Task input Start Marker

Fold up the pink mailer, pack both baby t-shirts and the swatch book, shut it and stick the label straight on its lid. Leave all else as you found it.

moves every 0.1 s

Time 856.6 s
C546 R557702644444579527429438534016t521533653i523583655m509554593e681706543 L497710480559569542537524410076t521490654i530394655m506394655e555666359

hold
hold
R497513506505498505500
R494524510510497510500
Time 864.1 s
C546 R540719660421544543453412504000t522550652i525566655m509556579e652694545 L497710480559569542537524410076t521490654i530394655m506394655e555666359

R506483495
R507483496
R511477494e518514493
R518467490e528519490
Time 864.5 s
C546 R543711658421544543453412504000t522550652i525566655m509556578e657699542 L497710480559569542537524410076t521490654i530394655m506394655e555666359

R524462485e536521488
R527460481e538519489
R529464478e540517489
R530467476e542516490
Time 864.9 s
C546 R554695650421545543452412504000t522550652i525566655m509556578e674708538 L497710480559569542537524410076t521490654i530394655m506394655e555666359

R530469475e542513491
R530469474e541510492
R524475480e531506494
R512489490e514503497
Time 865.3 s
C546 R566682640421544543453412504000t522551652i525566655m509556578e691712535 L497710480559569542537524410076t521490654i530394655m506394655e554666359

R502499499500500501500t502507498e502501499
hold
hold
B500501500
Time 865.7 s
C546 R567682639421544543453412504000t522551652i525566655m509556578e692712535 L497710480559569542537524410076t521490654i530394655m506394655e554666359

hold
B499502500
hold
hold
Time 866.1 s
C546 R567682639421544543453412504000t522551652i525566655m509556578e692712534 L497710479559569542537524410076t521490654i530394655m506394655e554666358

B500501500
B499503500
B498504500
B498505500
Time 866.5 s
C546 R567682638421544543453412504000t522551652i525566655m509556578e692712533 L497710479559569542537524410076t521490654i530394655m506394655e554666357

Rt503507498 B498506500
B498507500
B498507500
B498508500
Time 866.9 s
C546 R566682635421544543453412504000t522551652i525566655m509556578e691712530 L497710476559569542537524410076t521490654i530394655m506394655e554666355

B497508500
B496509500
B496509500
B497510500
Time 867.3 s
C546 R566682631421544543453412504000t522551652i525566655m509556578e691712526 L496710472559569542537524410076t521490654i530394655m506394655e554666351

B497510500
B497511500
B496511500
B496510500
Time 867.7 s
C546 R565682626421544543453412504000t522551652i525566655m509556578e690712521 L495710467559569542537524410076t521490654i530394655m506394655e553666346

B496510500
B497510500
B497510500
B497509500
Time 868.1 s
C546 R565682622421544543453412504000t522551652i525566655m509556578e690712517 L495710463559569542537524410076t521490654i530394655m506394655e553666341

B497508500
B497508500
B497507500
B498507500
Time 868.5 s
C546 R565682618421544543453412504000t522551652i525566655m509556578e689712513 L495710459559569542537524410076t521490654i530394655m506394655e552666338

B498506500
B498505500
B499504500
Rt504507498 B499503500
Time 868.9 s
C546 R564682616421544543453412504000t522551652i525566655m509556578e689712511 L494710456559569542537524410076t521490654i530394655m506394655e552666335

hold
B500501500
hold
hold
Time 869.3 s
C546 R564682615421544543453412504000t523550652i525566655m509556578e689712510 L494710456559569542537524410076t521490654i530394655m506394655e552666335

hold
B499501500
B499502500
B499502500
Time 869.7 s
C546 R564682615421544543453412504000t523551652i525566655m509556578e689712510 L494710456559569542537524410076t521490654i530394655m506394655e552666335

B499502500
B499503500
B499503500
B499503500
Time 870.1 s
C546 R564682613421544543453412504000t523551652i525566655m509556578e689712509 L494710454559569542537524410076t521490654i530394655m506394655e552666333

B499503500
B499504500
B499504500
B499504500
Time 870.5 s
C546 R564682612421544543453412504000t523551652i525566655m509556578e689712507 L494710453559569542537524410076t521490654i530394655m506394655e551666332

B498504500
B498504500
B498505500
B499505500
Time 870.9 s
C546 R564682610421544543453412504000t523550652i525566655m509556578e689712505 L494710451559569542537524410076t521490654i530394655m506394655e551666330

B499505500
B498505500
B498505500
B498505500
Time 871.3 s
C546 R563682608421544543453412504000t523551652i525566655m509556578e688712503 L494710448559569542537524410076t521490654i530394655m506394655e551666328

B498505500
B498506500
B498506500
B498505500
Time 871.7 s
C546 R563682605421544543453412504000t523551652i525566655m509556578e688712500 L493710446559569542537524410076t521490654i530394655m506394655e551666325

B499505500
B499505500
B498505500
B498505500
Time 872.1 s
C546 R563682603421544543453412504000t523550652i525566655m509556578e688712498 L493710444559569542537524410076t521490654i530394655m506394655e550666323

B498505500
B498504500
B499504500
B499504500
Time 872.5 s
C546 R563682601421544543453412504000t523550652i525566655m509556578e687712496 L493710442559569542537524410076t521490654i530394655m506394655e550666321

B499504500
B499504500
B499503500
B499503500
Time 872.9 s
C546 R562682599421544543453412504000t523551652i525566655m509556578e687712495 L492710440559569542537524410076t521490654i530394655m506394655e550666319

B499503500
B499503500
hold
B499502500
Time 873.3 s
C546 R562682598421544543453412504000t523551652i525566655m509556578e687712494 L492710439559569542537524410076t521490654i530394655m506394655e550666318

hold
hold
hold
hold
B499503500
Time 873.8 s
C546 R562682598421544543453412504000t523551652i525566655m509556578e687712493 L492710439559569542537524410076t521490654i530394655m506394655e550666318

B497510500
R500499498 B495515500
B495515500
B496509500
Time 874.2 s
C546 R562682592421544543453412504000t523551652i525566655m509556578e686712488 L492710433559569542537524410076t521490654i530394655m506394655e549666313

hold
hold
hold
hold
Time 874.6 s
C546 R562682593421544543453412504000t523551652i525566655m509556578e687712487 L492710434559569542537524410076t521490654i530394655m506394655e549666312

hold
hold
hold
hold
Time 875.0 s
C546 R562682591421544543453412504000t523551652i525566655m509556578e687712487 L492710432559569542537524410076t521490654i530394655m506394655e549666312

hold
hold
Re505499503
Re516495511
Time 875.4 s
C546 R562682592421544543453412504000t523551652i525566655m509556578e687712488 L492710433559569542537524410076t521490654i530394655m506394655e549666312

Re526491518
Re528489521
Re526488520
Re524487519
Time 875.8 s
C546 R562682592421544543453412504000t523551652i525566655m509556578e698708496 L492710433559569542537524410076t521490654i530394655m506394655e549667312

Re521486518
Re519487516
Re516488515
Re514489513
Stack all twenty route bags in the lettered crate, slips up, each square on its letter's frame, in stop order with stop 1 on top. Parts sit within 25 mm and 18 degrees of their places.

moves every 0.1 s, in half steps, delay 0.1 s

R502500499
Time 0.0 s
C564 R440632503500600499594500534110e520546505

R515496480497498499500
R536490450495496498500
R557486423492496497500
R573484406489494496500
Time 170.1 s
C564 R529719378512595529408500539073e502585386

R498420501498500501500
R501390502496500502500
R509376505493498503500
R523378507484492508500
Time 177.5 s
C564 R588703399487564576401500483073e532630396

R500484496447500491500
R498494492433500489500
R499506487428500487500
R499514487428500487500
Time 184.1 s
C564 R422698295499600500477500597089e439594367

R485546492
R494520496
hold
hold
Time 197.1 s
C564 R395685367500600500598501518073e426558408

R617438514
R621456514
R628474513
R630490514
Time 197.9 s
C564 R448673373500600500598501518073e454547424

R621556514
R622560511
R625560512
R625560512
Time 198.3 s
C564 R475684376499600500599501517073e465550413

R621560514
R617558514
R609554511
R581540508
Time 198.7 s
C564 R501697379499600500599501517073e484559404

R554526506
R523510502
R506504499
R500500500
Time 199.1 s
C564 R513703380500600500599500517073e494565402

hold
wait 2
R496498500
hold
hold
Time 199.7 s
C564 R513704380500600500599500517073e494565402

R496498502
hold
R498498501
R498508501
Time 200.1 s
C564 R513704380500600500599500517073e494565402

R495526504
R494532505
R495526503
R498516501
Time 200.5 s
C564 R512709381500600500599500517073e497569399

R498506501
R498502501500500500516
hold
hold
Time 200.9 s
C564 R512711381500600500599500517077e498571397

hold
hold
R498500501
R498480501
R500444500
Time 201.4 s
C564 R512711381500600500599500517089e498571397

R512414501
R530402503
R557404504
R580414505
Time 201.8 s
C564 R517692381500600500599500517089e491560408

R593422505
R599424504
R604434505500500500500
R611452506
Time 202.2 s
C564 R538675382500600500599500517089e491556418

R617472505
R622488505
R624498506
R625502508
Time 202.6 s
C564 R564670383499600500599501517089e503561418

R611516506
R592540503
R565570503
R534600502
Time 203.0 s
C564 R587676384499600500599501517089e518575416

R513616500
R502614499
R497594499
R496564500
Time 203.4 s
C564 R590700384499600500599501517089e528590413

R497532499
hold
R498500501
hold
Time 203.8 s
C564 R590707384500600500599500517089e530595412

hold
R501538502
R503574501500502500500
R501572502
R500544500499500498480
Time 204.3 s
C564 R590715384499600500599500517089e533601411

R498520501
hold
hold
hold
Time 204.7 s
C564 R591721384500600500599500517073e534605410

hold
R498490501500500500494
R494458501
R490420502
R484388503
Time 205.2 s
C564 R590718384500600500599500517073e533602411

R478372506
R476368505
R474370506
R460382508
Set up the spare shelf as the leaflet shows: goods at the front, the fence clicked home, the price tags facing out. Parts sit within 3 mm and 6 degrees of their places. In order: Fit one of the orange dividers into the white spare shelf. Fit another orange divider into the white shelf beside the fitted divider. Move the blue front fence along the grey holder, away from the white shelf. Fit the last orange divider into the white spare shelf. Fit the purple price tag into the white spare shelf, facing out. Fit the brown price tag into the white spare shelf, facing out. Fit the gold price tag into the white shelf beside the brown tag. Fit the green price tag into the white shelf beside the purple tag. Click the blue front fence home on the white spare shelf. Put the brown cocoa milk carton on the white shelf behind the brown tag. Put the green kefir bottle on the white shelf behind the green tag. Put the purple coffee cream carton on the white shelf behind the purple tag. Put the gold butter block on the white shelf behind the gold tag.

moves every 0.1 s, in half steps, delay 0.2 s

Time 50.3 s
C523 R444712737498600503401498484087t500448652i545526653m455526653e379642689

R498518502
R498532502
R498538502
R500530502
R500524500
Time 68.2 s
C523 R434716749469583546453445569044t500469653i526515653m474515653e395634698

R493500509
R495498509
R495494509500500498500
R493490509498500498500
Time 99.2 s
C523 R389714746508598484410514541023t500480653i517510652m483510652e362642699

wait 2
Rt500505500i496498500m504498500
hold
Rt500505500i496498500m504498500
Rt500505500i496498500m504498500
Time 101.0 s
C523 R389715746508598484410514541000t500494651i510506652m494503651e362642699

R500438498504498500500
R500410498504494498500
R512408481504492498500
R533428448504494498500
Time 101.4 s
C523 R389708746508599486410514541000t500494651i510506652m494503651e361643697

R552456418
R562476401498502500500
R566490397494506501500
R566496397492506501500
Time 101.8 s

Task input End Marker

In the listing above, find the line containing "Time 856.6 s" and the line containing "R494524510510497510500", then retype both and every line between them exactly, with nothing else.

Time 856.6 s
C546 R557702644444579527429438534016t521533653i523583655m509554593e681706543 L497710480559569542537524410076t521490654i530394655m506394655e555666359

hold
hold
R497513506505498505500
R494524510510497510500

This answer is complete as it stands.